What is the life expectancy of the English language?

Yes, it is impossible to tell, for reasons my learnèd colleagues have touched on. Allow me to expand one angle.

As I was saying to Martin Silvertant just before (wat de neuk?), I predicted the death of Dutch in 200 years as a postgrad, when I found out that university courses were being lectured in English in the Netherlands. That’s how it begins: replacing a language with a more prestigious language in some domain of public discourse. Then more and more domains. Then the home.

I was challenged at the time by another student. “When you say that,” he pointed out, “you really just mean some time you can’t immediately predict, don’t you.”

Well, yeah. And screw you for being right.

Is there anything on the visible horizon that would displace English like that? The British Empire has set, and the Pax Americana may be starting to; but English has a comfortable niche for a while yet as a lingua franca, even without them. Could Mandarin displace it yet? Not impossible (and something can be worked out with the characters vs Pinyin); but then again, as Mao put it in Nixon in China,

Our armies do not go abroad. Why should we? We have all we need.

The next hegemon, if China proves to be that, might be just fine with English sticking around as a lingua franca.

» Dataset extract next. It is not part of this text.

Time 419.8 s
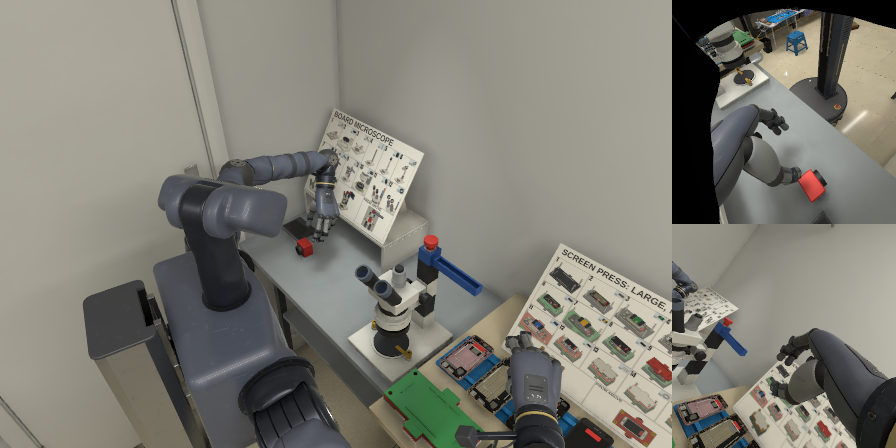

In that case, the race to expire English will be between the Technological singularity, Environmental Catastrophe, and the natural death of languages. With mass literacy and the nation state, language change has been slowed down; I’d normally give it 500 years, but it’ll be likely longer. Which means it’s a race between the robot overlords and New York being under water.

… Sorry about that last bit. It’s Electoralgeddon, we’re all going a little crazy.